The Federal Communications Commission said the fine would resolve an investigation into allegations that the company’s US unit billed customers millions of dollars in unauthorized third-party subscriptions and premium text messaging services.
“Cramming is a significant problem. For too long, millions of consumers have been scammed — billed for bogus charges on their phone bills for services they didn’t request,” said Tom Wheeler, FCC chairman, in a statement.
The agency said the settlement agreement will provide compensation for T-Mobile US consumers victimized by cramming, and help protect all of the company’s customers from bogus third-party charges in the future.

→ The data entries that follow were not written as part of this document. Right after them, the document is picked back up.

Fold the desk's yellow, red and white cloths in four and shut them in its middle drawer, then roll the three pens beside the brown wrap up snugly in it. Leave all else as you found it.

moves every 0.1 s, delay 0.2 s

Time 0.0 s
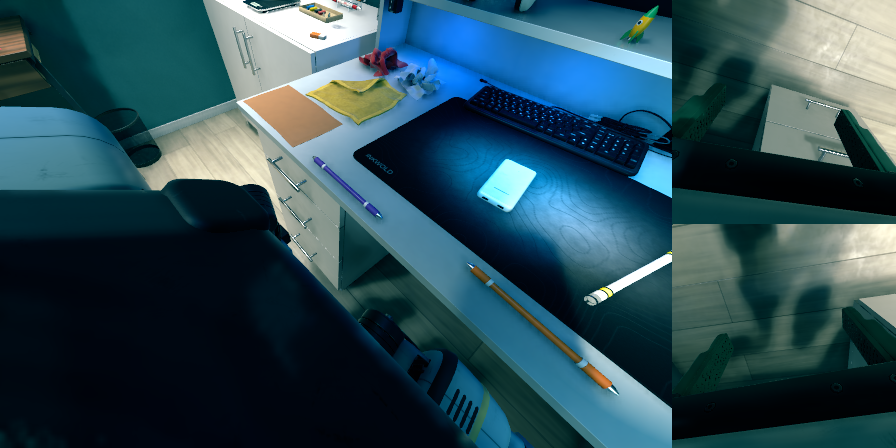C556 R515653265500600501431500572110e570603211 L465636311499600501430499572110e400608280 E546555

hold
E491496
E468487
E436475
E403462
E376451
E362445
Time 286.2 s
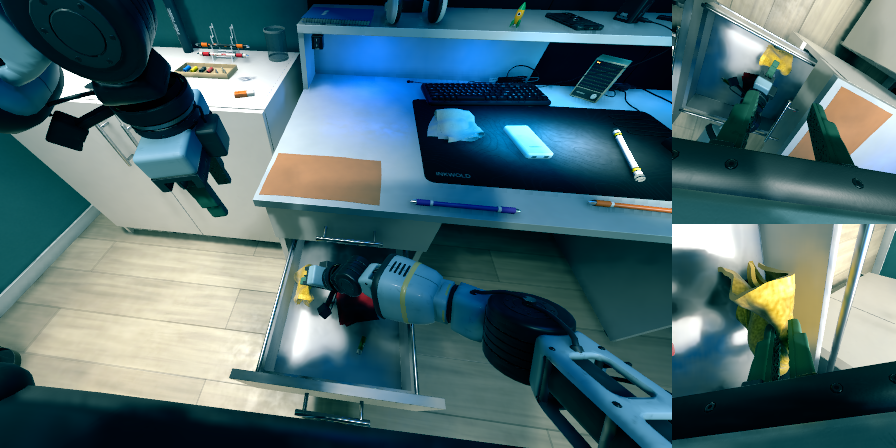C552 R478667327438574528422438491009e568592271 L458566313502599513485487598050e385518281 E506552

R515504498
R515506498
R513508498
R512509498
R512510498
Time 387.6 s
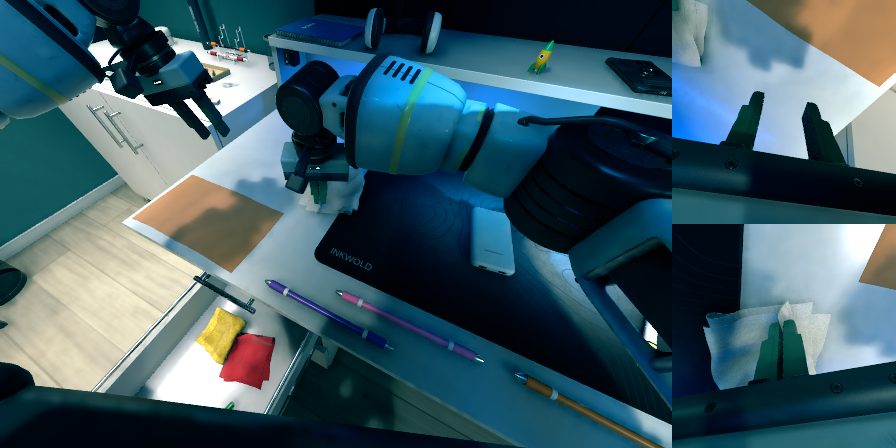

Under the terms of the settlement, T-Mobile will pay a minimum of $67.5 million to fund and operate a consumer program that will give refunds to victims of its unlawful cramming activities — and if consumer claims exceed that amount, T-Mobile will continue to pay them.
T-Mobile also will pay $18 million to the governments of all 50 states and the District of Columbia (Washington), plus a $4.5 million fine to the US Treasury.
Included consumer protections in the settlement require that T-Mobile no longer offer commercial third-party “premium SMS” charges and that it must obtain “express informed consent” from customers prior to allowing third-party charges on their phone bills.
Shares in T-Mobile US were up 1.0 percent at $26.17 in afternoon trade on the New York Stock Exchange.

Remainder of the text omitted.